At big events you'll have an ID hanging from your neck. Slap a button your shirt. People are looking.

Self-promotion is an art form. It's more than just getting out of your lazy comfort bubble, though that's definitely part of it. You've got to be genuinely and authentically you. Bleh. That's a whole lot of warm-and-fuzzy psychobabble.

But here's the thing. When people say "just be you" what they actually mean is turn into Freakazoid. No, just kidding (although that guy's hilarious, and there is something to be said for being the extreme version of you at events). What they actually mean is be at ease and be comfortable with everything you say or do. You'll just come across untrustworthy or sleazy if you're not, right? That's the last thing you want.

Why are we talking about self-image and the way you present yourself? Because you're a glasses-wearing loser with no interpersonal skills. Haha! What? Not funny?

Fine, sorry to hurt your precious ego. So let's get to the point. The point is that, as you are around and about promoting yourself, you need to realize that you are the product. No, no one's going to buy, sell or trade you (unless you're a professional athlete). How you present yourself is how others are going to remember your business or company. Ha! I knew there was moral to be salvaged from this rambling.

So, it's time to get down to brass tacks. Here's how to sell yourself using your buttons at big events. Let's go big!

Create Eye-Catching Designs

It all starts with an awesome, good-looking product. But you knew that already, didn't you, oh loyal reader?

Look, your buttons aren't going to make for good conversation pieces unless they're cool as ice (but not Vanilla Ice, please). You should also make sure that the quality of the product is solid. If it's falling apart or tearing a hole in your shirt, you might be exposed to an unintentional form of self-promotion (get it?).

Wear Your Buttons

This one's a no-brainer. The most basic way to self-promote with buttons is to actually wear them. It shows that you actually stand behind your own business and services or products. But don't literally stand behind your place of business or products. If you did that, no one would be able to see you. And we're also concerned for your mental health.

"Why didn't John show up at the big event?"

"He was standing behind his business."

Heh heh heh. I crack me up. So, as easy as it is, unless you actually meet people and talk with them long enough for them to stare at your chest swag, this tactic is going to be about as useful as a handbrake on a paddling canoe. Don't be pushy or sleazy, but don't be afraid to mount the conversation like a stallion (I have no idea what that means) and ask leading questions too. The person asking questions is always in control of the conversation.

Give Away Your Buttons

People love free stuff, regardless of what it is (okay, a used diaper isn't particularly appealing or useful). They'll decide whether or not to hold onto it later.

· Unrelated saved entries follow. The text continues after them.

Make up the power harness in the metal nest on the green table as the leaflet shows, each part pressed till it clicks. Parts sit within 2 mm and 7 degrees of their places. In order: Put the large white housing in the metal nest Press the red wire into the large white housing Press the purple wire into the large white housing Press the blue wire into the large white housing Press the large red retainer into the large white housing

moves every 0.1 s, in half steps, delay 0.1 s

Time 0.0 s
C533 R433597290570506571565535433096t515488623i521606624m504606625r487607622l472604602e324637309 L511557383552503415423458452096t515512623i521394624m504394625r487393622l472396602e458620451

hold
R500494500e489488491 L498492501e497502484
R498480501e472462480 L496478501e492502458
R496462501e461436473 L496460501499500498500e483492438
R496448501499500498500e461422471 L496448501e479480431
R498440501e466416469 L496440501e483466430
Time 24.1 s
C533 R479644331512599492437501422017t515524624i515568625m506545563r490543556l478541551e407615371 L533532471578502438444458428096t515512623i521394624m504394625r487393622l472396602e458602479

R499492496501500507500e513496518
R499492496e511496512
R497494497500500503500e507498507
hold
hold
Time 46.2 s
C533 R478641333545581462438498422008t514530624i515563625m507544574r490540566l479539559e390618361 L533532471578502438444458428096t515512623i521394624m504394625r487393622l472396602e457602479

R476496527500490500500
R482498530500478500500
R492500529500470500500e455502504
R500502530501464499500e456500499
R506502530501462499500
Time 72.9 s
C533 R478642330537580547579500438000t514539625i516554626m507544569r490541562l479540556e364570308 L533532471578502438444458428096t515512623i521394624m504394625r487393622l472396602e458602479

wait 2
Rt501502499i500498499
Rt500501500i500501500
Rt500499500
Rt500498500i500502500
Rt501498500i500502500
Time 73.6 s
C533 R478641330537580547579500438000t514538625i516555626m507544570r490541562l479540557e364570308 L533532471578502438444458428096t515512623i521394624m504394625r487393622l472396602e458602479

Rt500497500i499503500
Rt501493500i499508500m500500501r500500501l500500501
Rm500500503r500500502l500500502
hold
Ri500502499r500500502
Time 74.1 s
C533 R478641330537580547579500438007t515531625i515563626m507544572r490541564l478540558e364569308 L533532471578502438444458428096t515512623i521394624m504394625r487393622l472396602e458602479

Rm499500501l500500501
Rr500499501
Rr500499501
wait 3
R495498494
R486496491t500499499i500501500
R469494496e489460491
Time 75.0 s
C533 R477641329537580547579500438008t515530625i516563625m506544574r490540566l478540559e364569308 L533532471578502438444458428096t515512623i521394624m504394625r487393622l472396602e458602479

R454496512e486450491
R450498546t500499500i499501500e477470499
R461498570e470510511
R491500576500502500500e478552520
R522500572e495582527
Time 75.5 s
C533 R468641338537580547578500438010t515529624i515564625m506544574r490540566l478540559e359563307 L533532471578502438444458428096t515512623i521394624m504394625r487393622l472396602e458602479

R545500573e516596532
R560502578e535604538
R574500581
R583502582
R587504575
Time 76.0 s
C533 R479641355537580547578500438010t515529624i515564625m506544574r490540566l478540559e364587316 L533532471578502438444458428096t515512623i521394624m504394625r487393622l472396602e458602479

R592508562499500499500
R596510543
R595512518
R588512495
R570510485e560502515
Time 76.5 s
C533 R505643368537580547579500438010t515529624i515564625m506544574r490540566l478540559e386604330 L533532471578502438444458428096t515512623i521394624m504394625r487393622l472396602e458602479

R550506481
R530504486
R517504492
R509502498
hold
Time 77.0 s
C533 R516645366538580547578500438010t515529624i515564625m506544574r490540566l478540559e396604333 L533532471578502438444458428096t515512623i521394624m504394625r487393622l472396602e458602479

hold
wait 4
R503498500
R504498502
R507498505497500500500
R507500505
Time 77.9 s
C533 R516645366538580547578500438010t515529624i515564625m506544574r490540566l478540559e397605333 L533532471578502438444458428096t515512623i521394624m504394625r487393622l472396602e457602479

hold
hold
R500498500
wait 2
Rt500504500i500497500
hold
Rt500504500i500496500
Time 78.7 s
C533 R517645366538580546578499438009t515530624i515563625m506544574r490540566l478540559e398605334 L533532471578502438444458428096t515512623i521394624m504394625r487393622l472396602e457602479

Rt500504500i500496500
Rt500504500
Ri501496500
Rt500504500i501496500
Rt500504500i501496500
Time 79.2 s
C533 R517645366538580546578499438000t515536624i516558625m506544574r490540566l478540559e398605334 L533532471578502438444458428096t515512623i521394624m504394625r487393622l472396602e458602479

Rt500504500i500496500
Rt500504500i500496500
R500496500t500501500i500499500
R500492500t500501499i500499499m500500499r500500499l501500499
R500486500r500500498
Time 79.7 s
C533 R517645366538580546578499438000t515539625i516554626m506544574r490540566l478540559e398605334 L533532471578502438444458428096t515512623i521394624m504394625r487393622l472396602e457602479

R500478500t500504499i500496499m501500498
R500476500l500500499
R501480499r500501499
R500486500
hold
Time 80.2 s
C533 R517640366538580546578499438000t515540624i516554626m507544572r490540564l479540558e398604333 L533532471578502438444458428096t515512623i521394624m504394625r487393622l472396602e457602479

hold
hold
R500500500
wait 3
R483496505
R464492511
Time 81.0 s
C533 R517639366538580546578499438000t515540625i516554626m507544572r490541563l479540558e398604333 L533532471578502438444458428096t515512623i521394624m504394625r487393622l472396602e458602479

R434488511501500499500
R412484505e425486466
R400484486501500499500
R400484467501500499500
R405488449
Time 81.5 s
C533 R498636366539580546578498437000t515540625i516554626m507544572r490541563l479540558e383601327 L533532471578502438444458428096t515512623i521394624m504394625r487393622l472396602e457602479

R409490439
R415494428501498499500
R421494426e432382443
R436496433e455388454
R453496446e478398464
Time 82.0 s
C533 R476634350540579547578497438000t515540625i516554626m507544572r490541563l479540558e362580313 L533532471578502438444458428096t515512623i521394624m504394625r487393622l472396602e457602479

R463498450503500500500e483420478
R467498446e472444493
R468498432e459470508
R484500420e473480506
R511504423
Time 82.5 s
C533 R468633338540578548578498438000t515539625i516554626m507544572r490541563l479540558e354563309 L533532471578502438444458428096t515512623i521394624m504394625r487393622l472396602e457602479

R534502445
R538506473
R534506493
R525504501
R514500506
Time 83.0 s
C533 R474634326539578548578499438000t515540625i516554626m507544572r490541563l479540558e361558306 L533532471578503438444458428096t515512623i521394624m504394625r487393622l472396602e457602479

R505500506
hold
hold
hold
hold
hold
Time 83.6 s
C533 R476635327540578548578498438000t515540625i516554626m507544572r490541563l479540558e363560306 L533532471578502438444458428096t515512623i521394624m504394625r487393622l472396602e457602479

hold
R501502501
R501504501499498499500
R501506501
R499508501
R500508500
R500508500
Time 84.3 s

While they're at a big event, they're in collect mode, and they will take just about anything and everything you hand to them.

Instead of taking aim and sniping people in the head with your buttons, here too, it's important to develop personal contact and relationship. Yeah, you might have a few opportunities to throw some in the crowd, but what people are going to remember is how you flirted made the effort to connect with them. So think of it more as a business card than free merch.

Sell Your Buttons

So it may seem like we're treading a lot of obvious territory here, but cool buttons are sure to be picked up by people who like what you have to say, what you represent or what you have to offer. Selling stuff puts money back in your pocket, too. Cool, right?

But really the best part is when your customers become walking and talking advertisements for you. When they wear your stuff, more people are going to see it. When they talk about the positive experience they had with you (you are serving your customers well, aren't you?), more Lemmings people are going to want to check you out, and not just your svelte figure or chiseled butt either. Buns o' steel!


Big events can feel intimidating, like everyone is on their own and out for themselves. That might be true to a degree, but if you can strike up some meaningful partnerships with others who are there to do the same as you (promote themselves, not scope out the opposite gender) there could be added value to both sides.

It's like Batman & Robin. One is cool, and the other's just a colorful sidekick. So partner up with the Robins of this world and make like a Batman.

But seriously, figure out how you can make some allies and come up with ideas that work (wear each other's buttons, etc.).

VIP Room

If you've got a spacious booth or promotional tent, why not make a VIP room for your guests? The cost of entry? A button. Just make sure the special room delivers everyone's deepest desires. Make the VIP room experience one to remember, and your guests won't want to take those buttons off for the remainder of the event (see note about walking advertisements).

This is very similar to building an "exclusive club", which might be another angle to explore. If you can make others feel like they're a part of a special movement (and there's a cost of entry or referral system), more people will want to join in on the fun.